Strong labour supply undermines wage growth, finds CIPD

May 22, 2015

Continuous improvements in employment prospects could be subduing wage growth, according to the latest Labour Market Outlook from the CIPD, as employers are under “no pressure to increase salaries”.

Basic pay is expected to grow by just 1.8 per cent this year, down from 2 per cent in the previous quarter, with employers benefitting from a strong supply of labour and low inflation rates.

The quarter’s net employment balance – the difference between the proportion of employers expecting to increase headcount and those who will reduce it – increased slightly from +24 to +25.

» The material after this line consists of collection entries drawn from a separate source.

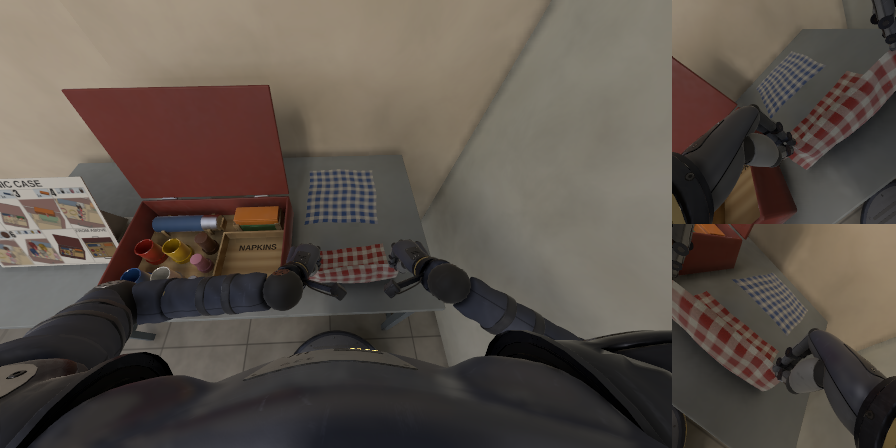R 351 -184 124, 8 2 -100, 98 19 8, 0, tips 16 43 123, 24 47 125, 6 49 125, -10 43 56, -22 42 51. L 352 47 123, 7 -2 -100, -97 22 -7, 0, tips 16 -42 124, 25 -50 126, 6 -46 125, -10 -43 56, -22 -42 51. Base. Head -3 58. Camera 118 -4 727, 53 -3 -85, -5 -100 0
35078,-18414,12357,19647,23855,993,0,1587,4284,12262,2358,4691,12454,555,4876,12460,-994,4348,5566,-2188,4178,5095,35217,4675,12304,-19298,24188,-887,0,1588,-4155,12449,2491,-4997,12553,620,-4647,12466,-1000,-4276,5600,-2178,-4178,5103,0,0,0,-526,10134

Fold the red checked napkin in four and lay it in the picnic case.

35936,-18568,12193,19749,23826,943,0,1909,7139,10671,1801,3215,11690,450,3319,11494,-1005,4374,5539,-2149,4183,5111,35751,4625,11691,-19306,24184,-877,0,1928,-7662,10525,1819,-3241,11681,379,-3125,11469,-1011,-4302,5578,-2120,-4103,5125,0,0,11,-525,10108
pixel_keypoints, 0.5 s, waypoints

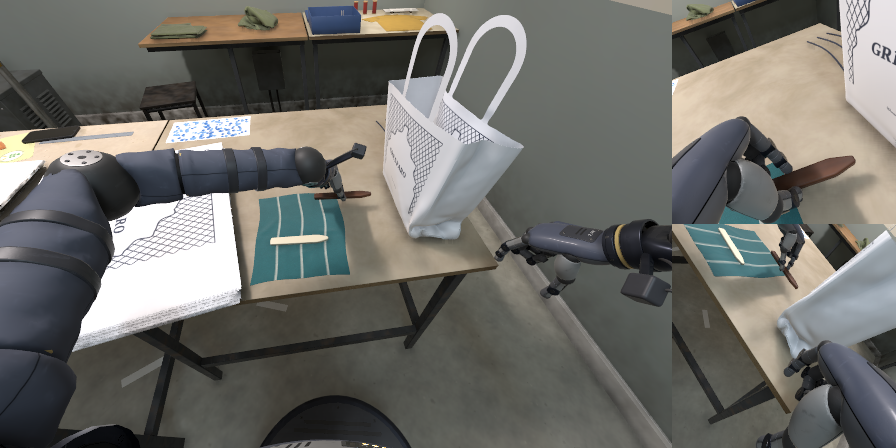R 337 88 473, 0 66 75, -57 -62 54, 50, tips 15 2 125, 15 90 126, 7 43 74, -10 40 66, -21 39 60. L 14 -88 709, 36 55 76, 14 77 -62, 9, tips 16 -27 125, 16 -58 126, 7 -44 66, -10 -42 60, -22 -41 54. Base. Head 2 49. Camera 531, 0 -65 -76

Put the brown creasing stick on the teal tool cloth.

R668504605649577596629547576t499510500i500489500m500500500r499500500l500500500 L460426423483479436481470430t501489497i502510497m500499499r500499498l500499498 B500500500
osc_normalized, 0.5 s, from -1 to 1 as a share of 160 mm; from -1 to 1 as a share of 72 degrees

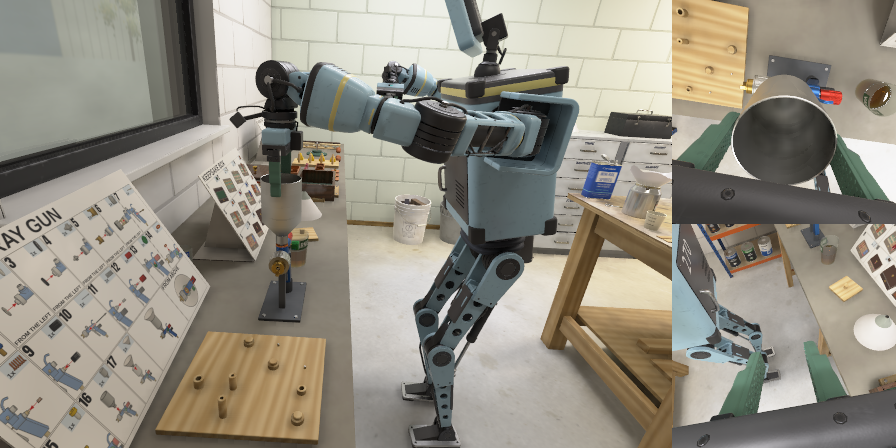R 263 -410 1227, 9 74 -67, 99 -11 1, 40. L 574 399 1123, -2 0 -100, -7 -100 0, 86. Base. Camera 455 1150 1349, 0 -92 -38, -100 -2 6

But a significant confidence boost in the manufacturing and production sector saw the balance rise from +28 to +51, compared to the previous quarter.

Gerwyn Davies, labour market analyst for the CIPD said: “The proportion of people switching jobs remains well below pre-recession levels despite recent increases, while labour supply remains strong, especially from migrants, welfare claimants entering the labour market and older workers staying in work for longer.

“In addition, word has spread that inflation is expected to remain very low this year so it’s no surprise many employers are hitting the pause button on pay.”

When asked why employers were unable to meet the Bank of England’s inflation rate target of 2 per cent in their pay awards, private sector employers were more likely to cite having no recruitment or retention pressures (25 per cent), the national minimum wage (20 per cent) and the low rate of inflation/cost of living (15 per cent), as reasons why wage growth remained weak.

Davies said that “stable” had become the new “ambition” for both individuals and businesses, after the effects of the recession, which could go some way to explaining the UK’s productivity woes.

“Interestingly, we’re not seeing a massive backlash from employees on this [low wage growth]; who seem content with the arrangement and happy just to be in work and receiving a regular wage; even if it isn’t as high as they would like,” he said.

The CIPD is calling on the newly elected government to encourage employers to invest in skills and improve workplace productivity.

“Business investment remains strong on average, yet overall levels of training spend are falling,” Davies said.

“More employers need to re-allocate spending towards workforce development in order to deliver the productivity improvements that are essential to achieve higher levels of pay growth.”

Stewart Segal, chief executive of Association of Employment and Learning Providers (AELP), said skills and employment would continue to be a driver behind a sustained economic recovery.

“We welcome that employment and skills were at the centre of the government’s manifesto because there is a proven return on investment in these programmes in terms of the economy, business competitiveness and wage growth for people in sustainable employment,” he said.

REC chief executive Kevin Green added: “However, we need to convince the new government to adopt a sensible and balanced approach to immigration so that UK businesses can hire the talent and skills they need to succeed.”